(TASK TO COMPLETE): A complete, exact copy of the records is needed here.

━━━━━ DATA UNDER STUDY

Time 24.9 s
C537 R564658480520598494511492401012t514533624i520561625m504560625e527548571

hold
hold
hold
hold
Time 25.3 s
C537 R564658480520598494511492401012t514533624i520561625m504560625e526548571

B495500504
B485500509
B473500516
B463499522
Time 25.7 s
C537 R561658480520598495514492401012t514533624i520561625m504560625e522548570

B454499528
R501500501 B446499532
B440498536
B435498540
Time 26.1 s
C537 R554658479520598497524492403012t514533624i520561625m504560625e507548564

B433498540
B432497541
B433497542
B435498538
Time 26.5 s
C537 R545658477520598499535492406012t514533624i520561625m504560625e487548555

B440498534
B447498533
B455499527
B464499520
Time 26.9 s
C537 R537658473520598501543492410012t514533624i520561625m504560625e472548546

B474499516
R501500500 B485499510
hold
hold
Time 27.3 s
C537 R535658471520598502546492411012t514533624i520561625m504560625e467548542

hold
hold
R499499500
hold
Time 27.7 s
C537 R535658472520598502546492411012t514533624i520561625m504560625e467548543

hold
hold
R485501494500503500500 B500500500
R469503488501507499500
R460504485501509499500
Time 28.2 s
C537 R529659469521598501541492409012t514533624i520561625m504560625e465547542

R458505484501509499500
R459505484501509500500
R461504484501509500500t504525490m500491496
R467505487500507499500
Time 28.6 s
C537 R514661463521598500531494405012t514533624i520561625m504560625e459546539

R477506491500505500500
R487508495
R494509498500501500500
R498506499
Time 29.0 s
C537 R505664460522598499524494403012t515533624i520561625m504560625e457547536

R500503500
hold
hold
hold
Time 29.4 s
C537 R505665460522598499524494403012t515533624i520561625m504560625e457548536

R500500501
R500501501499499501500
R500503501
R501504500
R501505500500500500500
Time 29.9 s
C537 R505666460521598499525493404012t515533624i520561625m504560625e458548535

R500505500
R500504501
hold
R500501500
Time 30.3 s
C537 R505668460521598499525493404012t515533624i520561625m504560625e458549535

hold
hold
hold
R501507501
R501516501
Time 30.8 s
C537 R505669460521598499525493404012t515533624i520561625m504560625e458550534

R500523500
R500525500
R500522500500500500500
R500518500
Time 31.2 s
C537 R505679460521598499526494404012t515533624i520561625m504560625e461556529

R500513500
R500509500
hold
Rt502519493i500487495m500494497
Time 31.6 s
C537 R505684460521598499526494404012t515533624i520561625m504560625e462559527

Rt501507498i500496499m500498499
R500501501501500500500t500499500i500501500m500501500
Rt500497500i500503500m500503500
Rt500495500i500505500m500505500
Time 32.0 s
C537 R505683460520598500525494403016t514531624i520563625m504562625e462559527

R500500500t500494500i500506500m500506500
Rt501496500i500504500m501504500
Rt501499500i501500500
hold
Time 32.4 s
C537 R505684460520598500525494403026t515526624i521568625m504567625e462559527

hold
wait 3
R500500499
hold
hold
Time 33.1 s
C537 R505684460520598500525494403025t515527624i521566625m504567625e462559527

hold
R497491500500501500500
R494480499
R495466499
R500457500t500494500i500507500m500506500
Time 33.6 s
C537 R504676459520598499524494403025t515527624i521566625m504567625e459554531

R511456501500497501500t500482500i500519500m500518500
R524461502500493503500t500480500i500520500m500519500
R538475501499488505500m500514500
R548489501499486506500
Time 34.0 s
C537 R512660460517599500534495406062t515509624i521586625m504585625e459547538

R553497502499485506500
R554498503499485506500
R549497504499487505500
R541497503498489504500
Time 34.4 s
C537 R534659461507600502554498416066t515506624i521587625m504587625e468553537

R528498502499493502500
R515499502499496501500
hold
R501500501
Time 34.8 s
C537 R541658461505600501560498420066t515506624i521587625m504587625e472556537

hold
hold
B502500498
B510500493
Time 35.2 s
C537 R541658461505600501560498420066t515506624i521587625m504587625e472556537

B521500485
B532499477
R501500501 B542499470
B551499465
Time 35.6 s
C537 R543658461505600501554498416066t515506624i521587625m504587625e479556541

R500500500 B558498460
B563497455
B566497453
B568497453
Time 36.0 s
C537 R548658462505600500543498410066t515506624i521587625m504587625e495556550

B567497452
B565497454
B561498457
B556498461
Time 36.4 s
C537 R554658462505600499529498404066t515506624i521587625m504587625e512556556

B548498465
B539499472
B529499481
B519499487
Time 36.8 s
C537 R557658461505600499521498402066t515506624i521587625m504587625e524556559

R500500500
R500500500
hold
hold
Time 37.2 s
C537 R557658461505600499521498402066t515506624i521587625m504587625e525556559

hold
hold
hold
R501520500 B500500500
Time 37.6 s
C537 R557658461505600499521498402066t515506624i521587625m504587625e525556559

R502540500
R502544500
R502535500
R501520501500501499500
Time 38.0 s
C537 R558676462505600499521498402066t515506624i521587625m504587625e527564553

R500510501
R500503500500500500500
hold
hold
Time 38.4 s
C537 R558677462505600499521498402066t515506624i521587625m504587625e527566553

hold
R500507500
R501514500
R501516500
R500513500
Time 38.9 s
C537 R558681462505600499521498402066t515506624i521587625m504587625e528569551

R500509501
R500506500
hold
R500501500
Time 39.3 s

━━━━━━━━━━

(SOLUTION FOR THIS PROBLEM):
Time 24.9 s
C537 R564658480520598494511492401012t514533624i520561625m504560625e527548571

hold
hold
hold
hold
Time 25.3 s
C537 R564658480520598494511492401012t514533624i520561625m504560625e526548571

B495500504
B485500509
B473500516
B463499522
Time 25.7 s
C537 R561658480520598495514492401012t514533624i520561625m504560625e522548570

B454499528
R501500501 B446499532
B440498536
B435498540
Time 26.1 s
C537 R554658479520598497524492403012t514533624i520561625m504560625e507548564

B433498540
B432497541
B433497542
B435498538
Time 26.5 s
C537 R545658477520598499535492406012t514533624i520561625m504560625e487548555

B440498534
B447498533
B455499527
B464499520
Time 26.9 s
C537 R537658473520598501543492410012t514533624i520561625m504560625e472548546

B474499516
R501500500 B485499510
hold
hold
Time 27.3 s
C537 R535658471520598502546492411012t514533624i520561625m504560625e467548542

hold
hold
R499499500
hold
Time 27.7 s
C537 R535658472520598502546492411012t514533624i520561625m504560625e467548543

hold
hold
R485501494500503500500 B500500500
R469503488501507499500
R460504485501509499500
Time 28.2 s
C537 R529659469521598501541492409012t514533624i520561625m504560625e465547542

R458505484501509499500
R459505484501509500500
R461504484501509500500t504525490m500491496
R467505487500507499500
Time 28.6 s
C537 R514661463521598500531494405012t514533624i520561625m504560625e459546539

R477506491500505500500
R487508495
R494509498500501500500
R498506499
Time 29.0 s
C537 R505664460522598499524494403012t515533624i520561625m504560625e457547536

R500503500
hold
hold
hold
Time 29.4 s
C537 R505665460522598499524494403012t515533624i520561625m504560625e457548536

R500500501
R500501501499499501500
R500503501
R501504500
R501505500500500500500
Time 29.9 s
C537 R505666460521598499525493404012t515533624i520561625m504560625e458548535

R500505500
R500504501
hold
R500501500
Time 30.3 s
C537 R505668460521598499525493404012t515533624i520561625m504560625e458549535

hold
hold
hold
R501507501
R501516501
Time 30.8 s
C537 R505669460521598499525493404012t515533624i520561625m504560625e458550534

R500523500
R500525500
R500522500500500500500
R500518500
Time 31.2 s
C537 R505679460521598499526494404012t515533624i520561625m504560625e461556529

R500513500
R500509500
hold
Rt502519493i500487495m500494497
Time 31.6 s
C537 R505684460521598499526494404012t515533624i520561625m504560625e462559527

Rt501507498i500496499m500498499
R500501501501500500500t500499500i500501500m500501500
Rt500497500i500503500m500503500
Rt500495500i500505500m500505500
Time 32.0 s
C537 R505683460520598500525494403016t514531624i520563625m504562625e462559527

R500500500t500494500i500506500m500506500
Rt501496500i500504500m501504500
Rt501499500i501500500
hold
Time 32.4 s
C537 R505684460520598500525494403026t515526624i521568625m504567625e462559527

hold
wait 3
R500500499
hold
hold
Time 33.1 s
C537 R505684460520598500525494403025t515527624i521566625m504567625e462559527

hold
R497491500500501500500
R494480499
R495466499
R500457500t500494500i500507500m500506500
Time 33.6 s
C537 R504676459520598499524494403025t515527624i521566625m504567625e459554531

R511456501500497501500t500482500i500519500m500518500
R524461502500493503500t500480500i500520500m500519500
R538475501499488505500m500514500
R548489501499486506500
Time 34.0 s
C537 R512660460517599500534495406062t515509624i521586625m504585625e459547538

R553497502499485506500
R554498503499485506500
R549497504499487505500
R541497503498489504500
Time 34.4 s
C537 R534659461507600502554498416066t515506624i521587625m504587625e468553537

R528498502499493502500
R515499502499496501500
hold
R501500501
Time 34.8 s
C537 R541658461505600501560498420066t515506624i521587625m504587625e472556537

hold
hold
B502500498
B510500493
Time 35.2 s
C537 R541658461505600501560498420066t515506624i521587625m504587625e472556537

B521500485
B532499477
R501500501 B542499470
B551499465
Time 35.6 s
C537 R543658461505600501554498416066t515506624i521587625m504587625e479556541

R500500500 B558498460
B563497455
B566497453
B568497453
Time 36.0 s
C537 R548658462505600500543498410066t515506624i521587625m504587625e495556550

B567497452
B565497454
B561498457
B556498461
Time 36.4 s
C537 R554658462505600499529498404066t515506624i521587625m504587625e512556556

B548498465
B539499472
B529499481
B519499487
Time 36.8 s
C537 R557658461505600499521498402066t515506624i521587625m504587625e524556559

R500500500
R500500500
hold
hold
Time 37.2 s
C537 R557658461505600499521498402066t515506624i521587625m504587625e525556559

hold
hold
hold
R501520500 B500500500
Time 37.6 s
C537 R557658461505600499521498402066t515506624i521587625m504587625e525556559

R502540500
R502544500
R502535500
R501520501500501499500
Time 38.0 s
C537 R558676462505600499521498402066t515506624i521587625m504587625e527564553

R500510501
R500503500500500500500
hold
hold
Time 38.4 s
C537 R558677462505600499521498402066t515506624i521587625m504587625e527566553

hold
R500507500
R501514500
R501516500
R500513500
Time 38.9 s
C537 R558681462505600499521498402066t515506624i521587625m504587625e528569551

R500509501
R500506500
hold
R500501500
Time 39.3 s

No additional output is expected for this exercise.